Al día siguiente, cuando salí del balcón, tenía el lomo mojado con pis y, por el hambre y el pánico a los murciélagos, me comí hasta la mierda. Después en forma de venganza, y mientras se reía, yo le pasaba toda la mierda por las patas y ella colaboraba besándome la cabeza meada. “Hoy te voy a sacar a pasear”.

En el palier, nos cruzamos con un chico que salía de la celda de al lado. Lo miré y era igual a mí, cuando era persona. Pero hubo algo raro. El chico saludó y nadie respondió.

La tana le ponía buena cara a todo el mundo, lo que logró estremecerme, y pegué un ladrido. Terminó por susurrar: ¡perro de mierda, callate! De repente llegó el ascensor. Mi yo se quedó esperando, ya que la vieja ni se mosqueó para dejarlo pasar. Aunque, cuando bajamos, pude ver que aparecía por la escalera y me metía en el estacionamiento. Tal vez iba a buscar la bici. Yo salí con la tana, que me llevaba con mi correa, lo que pude echarme un cago contemplando los autos y colectivos y las boludeces que decía la vieja en voz baja. Parecía cantar La vida me engañó.

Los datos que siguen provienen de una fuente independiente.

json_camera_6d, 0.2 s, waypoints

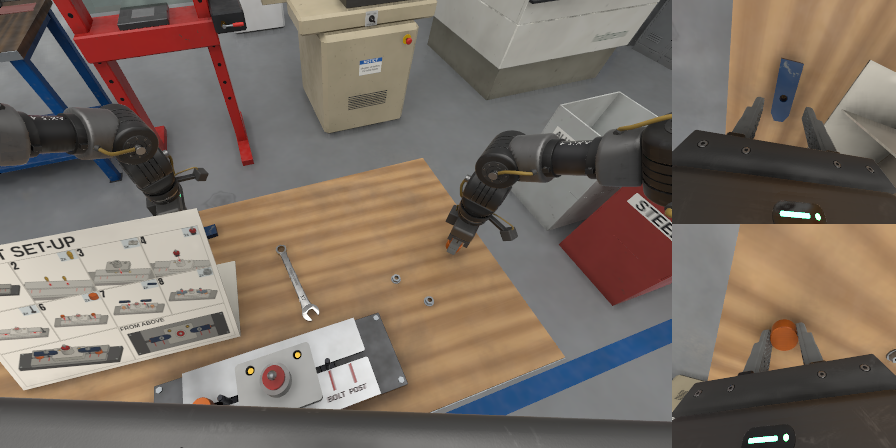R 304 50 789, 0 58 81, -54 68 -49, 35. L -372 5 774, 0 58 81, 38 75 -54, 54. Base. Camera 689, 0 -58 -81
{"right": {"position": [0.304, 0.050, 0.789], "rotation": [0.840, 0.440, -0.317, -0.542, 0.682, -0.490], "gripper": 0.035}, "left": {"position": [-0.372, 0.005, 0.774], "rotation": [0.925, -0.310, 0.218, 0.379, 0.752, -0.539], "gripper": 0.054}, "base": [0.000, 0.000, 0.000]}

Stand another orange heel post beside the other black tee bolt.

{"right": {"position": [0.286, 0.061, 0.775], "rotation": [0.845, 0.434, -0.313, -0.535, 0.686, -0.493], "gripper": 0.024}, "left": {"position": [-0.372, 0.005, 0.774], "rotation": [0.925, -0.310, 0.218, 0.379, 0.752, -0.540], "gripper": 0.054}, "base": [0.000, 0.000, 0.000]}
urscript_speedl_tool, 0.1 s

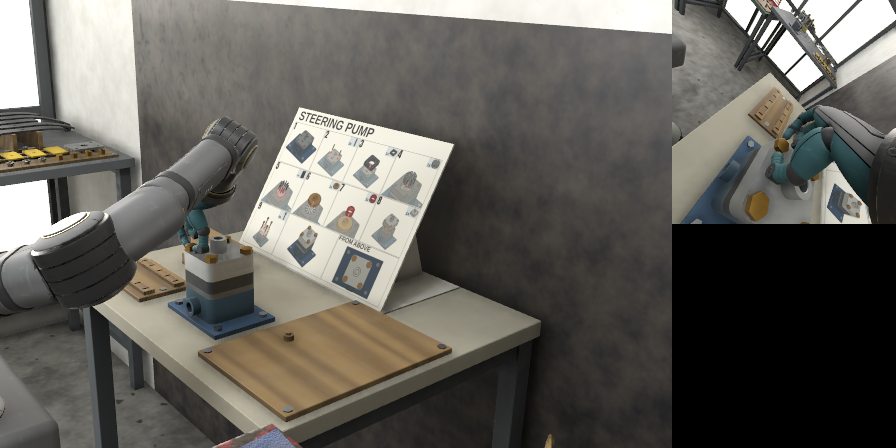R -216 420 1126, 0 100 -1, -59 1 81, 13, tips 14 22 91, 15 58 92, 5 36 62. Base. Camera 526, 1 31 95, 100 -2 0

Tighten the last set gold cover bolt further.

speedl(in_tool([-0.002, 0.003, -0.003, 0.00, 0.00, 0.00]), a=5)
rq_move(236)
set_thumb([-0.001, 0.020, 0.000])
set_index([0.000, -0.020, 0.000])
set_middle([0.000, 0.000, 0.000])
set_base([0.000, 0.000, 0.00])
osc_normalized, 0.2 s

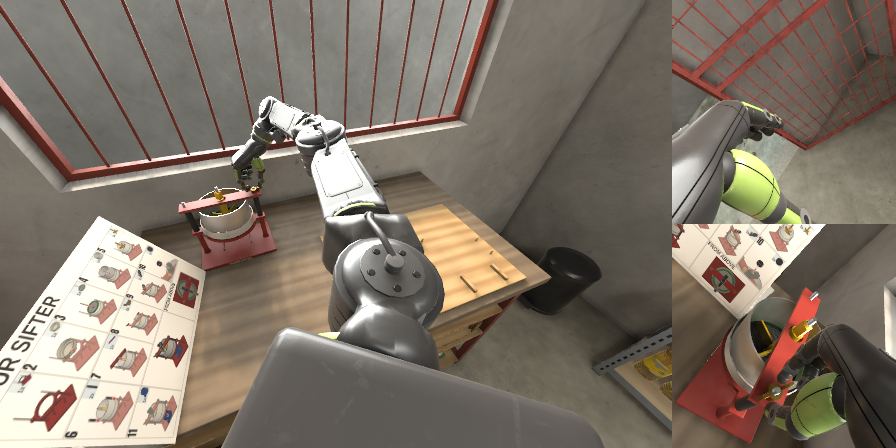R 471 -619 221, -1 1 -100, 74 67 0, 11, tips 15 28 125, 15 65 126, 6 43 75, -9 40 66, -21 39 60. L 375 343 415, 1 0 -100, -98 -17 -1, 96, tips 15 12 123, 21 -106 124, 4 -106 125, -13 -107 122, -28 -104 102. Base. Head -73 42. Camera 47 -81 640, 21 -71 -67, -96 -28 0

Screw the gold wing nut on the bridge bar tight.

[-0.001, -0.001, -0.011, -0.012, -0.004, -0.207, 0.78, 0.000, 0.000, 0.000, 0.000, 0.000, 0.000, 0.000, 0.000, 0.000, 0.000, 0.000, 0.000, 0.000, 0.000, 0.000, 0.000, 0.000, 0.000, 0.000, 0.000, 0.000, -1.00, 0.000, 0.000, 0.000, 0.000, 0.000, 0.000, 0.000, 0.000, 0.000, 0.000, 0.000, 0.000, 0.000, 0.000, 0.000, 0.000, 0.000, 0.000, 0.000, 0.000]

En la esquina, al levantar la vista, contemplé que se aproximaba en la bicicleta negra. Yo persona saludó simpático, lo que fue en vano. Pegué más ladridos, pero insistía en que me calle y a otra cosa no respondía. Por dentro también me preguntaba, por qué ella no puede soportar mis ladridos y yo puedo soportar todos sus ladridos histéricos y necesitados de sexo.

Yo me iba alejando y la vieja empezó a regresar hacia el edificio. Un paseo corto, pero raro.

Me sorprendió que no me saludaran al salir de mi celda o al pasar por la esquina. Siempre tuve buena relación con la tana. Hasta yo sabía que nunca había hablado mal. Siempre decía lo inteligente que parecia ser. Me sentía un perro paranoico, pensaba lo peor. Aunque trataba de jugar con eso.

Al rato de llegar, como de costumbre la vecina del departamento de enfrente se acercó. Se escuchó el timbre y pude entender que era ella. Al abrir la puerta mí teoría se confirmo. Esta vez, la señora no venía con la mismas historias de siempre, aunque sí, con una nostálgica.

La vecina contó con total resignación el suicidio de un chico del edificio: “Era muy joven, Juan”. Así me llamaba ella.

Al pasar esta media hora, salté de la cama como si el despertador en vez de haber sonado, hubiese dado 440 voltios a las sábanas, y dije un día estos me voy a morir de un infarto si me sigo despertando así.

Me calcé, salí de la habitación, saludé a Susana. Chau, Luis, nos vemos el martes. Le devolví el saludo, y salí.

Ni bien comencé a andar por el caos, me sentí invisible, desvanecido.